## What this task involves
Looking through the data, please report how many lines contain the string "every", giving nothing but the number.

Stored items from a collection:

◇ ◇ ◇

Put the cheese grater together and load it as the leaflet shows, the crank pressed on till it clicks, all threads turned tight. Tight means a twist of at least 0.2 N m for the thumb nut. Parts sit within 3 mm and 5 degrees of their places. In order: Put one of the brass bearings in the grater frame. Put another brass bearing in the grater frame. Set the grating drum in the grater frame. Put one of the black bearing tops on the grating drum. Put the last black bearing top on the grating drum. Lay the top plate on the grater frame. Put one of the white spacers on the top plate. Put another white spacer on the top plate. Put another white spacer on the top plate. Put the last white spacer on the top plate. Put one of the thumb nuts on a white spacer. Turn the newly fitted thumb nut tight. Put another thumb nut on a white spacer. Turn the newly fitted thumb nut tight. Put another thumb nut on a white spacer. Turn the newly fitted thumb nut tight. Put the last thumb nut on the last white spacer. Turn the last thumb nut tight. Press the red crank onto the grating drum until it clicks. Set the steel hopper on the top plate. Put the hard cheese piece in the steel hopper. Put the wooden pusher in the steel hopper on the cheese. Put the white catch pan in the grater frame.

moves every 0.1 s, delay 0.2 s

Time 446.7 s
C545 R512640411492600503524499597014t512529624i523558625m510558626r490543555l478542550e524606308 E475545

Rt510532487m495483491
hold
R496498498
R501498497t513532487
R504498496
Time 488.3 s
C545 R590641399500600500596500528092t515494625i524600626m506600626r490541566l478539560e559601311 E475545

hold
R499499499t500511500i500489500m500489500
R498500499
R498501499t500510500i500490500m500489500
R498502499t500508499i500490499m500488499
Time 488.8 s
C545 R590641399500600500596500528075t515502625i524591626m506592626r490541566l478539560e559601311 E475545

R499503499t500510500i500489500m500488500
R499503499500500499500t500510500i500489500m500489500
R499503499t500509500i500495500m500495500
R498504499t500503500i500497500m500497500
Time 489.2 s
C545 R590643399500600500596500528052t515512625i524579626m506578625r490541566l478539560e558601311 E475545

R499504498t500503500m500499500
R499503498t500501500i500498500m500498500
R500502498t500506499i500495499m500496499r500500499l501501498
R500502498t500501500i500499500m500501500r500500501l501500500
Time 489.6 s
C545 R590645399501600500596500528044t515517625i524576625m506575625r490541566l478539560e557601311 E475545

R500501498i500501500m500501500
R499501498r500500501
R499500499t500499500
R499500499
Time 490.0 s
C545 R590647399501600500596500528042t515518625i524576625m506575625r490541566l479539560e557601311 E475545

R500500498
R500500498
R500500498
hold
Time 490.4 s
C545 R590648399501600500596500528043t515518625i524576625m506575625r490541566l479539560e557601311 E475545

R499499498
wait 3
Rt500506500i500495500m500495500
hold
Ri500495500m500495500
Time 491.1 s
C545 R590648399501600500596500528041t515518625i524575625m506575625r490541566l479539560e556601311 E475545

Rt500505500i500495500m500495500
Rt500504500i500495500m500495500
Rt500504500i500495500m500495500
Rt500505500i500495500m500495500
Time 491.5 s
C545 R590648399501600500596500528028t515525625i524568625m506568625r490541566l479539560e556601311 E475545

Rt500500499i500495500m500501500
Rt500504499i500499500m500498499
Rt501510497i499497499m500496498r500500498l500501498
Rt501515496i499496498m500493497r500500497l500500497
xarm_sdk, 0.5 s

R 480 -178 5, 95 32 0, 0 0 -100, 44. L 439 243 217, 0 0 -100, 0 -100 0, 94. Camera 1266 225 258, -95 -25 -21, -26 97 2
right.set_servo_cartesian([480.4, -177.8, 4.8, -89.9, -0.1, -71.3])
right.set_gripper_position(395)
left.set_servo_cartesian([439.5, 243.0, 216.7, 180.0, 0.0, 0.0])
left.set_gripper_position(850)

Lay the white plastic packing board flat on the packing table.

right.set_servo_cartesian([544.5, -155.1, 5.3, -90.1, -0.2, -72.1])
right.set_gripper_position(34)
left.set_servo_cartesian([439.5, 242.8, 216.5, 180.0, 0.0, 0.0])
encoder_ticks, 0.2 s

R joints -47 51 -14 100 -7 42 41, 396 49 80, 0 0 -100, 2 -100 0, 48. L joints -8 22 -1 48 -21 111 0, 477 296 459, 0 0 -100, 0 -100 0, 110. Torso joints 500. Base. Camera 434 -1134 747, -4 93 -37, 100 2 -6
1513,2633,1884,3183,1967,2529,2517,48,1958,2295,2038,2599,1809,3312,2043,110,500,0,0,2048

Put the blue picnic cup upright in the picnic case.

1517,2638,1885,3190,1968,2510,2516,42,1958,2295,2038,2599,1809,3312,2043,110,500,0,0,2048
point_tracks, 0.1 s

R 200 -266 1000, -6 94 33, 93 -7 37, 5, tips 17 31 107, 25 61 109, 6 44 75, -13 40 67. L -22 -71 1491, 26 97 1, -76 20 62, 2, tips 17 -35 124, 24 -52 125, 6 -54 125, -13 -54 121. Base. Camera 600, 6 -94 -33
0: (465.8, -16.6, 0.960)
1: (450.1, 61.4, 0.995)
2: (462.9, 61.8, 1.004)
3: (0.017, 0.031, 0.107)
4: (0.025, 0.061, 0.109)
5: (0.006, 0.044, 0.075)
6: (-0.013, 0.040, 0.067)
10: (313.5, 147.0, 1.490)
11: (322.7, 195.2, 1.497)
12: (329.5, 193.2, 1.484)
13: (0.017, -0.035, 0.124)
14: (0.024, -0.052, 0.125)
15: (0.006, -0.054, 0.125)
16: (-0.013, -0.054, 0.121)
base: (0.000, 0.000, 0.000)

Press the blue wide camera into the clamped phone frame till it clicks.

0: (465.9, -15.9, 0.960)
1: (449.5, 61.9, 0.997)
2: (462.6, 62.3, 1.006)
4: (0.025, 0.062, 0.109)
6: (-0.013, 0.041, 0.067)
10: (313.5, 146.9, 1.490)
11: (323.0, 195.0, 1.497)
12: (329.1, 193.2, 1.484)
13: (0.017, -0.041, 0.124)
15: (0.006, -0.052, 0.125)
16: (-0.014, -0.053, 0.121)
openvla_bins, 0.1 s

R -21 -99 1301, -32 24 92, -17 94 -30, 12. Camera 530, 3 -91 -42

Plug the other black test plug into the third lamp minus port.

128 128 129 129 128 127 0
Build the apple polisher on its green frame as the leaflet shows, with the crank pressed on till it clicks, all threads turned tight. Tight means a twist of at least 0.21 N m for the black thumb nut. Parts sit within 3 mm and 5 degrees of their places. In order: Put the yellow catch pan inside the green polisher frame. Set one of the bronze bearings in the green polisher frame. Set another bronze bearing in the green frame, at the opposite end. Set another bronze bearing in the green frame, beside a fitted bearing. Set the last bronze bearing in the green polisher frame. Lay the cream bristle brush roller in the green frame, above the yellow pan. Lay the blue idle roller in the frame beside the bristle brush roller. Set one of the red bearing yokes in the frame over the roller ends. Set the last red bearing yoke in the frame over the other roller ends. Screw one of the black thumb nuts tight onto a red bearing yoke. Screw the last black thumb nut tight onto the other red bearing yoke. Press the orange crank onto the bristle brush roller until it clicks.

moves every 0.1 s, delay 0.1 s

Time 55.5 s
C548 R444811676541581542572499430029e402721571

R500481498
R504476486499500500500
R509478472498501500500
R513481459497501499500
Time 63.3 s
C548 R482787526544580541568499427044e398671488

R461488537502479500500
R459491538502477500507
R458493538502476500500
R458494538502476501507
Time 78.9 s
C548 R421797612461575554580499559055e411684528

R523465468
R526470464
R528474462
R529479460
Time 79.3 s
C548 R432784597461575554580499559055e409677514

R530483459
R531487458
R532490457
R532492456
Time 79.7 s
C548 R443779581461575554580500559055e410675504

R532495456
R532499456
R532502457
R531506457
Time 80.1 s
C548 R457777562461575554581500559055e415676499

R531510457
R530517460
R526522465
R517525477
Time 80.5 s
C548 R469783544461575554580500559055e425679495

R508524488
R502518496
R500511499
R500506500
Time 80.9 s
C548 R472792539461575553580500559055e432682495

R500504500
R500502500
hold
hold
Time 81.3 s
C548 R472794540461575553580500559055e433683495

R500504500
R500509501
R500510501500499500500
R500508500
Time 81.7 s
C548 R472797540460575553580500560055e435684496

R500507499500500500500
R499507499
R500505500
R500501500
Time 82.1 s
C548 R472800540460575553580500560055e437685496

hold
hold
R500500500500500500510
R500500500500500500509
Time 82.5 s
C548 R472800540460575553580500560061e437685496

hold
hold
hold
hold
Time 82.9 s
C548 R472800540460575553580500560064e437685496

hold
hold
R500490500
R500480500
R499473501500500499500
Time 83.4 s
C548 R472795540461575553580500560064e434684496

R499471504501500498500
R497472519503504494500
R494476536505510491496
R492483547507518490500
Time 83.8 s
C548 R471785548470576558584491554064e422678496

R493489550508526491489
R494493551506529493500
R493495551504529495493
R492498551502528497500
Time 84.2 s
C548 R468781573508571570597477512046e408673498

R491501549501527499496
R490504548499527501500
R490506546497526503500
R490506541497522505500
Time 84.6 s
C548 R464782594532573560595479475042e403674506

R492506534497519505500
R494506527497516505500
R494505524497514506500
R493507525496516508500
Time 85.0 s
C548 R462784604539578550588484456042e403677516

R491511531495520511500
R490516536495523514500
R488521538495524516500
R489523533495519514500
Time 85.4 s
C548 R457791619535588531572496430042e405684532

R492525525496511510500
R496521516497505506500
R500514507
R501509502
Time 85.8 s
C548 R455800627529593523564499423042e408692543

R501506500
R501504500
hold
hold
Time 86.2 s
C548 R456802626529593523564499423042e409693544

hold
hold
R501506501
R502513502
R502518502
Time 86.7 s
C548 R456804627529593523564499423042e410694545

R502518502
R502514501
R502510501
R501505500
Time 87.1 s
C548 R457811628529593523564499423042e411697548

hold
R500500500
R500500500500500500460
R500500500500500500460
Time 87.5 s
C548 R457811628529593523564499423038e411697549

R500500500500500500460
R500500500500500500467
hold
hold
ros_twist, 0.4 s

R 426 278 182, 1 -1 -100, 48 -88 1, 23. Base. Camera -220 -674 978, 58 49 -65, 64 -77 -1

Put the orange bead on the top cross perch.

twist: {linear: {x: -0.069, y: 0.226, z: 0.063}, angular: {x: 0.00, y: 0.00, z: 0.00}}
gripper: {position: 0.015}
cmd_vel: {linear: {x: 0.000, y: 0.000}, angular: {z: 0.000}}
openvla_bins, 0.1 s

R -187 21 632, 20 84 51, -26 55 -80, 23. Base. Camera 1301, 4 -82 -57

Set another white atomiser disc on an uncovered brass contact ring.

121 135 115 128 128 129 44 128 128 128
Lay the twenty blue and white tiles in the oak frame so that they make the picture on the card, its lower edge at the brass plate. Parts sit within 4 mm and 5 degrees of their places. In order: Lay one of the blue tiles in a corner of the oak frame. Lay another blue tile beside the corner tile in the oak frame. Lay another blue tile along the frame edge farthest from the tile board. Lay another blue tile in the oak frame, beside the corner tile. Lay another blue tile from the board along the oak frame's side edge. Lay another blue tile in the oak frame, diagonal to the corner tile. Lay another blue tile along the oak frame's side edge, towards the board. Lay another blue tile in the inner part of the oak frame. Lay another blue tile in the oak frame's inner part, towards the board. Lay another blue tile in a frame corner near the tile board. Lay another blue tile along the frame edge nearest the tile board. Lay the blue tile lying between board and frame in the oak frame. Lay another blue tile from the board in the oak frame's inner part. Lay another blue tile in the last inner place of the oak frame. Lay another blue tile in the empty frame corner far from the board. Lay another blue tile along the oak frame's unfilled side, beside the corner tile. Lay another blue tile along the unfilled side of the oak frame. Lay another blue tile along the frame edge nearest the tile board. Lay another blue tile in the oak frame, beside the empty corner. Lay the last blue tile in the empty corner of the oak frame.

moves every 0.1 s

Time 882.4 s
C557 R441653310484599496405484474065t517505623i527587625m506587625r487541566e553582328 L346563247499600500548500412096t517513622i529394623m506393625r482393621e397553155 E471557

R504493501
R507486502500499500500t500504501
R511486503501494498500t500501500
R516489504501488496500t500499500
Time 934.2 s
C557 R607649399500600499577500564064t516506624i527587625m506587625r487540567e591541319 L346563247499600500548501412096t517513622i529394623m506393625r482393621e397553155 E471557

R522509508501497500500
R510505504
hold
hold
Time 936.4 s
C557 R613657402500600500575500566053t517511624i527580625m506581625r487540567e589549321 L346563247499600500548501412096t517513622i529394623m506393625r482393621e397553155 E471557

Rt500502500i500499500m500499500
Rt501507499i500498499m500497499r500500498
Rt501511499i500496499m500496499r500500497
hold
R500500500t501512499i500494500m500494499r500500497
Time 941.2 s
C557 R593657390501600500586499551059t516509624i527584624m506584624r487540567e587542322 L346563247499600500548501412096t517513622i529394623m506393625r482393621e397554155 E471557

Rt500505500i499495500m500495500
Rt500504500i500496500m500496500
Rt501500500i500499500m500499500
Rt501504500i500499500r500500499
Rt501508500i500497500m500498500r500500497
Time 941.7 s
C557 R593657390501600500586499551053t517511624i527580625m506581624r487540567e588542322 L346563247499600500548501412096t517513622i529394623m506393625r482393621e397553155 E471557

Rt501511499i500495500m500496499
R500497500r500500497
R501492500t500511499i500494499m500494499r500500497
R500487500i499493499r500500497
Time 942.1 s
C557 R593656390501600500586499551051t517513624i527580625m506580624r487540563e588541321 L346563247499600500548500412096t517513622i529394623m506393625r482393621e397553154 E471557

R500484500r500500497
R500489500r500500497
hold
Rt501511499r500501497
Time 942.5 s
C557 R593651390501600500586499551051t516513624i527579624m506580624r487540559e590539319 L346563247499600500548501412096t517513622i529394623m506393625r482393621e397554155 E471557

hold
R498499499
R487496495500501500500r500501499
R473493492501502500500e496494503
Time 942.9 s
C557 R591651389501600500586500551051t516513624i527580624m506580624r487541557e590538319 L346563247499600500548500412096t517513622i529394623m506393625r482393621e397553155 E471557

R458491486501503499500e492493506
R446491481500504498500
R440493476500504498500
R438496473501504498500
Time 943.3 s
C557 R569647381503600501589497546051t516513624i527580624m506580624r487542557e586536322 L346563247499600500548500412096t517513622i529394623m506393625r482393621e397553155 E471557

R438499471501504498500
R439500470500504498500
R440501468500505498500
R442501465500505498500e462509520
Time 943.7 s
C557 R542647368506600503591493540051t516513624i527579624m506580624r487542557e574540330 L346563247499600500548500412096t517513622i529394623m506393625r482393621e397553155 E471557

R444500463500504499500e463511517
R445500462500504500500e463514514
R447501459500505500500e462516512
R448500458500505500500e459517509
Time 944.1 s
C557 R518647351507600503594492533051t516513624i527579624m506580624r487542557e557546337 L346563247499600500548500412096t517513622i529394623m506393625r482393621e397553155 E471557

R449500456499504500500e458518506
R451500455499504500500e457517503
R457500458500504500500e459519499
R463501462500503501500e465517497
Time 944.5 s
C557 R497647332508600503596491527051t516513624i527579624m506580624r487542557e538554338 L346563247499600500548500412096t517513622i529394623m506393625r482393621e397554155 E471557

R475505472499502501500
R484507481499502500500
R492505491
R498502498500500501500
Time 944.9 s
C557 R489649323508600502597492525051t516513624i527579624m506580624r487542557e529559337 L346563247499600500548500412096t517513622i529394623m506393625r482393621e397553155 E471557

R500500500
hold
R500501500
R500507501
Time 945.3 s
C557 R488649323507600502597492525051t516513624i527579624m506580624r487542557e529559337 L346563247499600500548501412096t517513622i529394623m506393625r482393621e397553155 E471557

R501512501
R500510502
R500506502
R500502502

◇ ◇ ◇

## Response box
3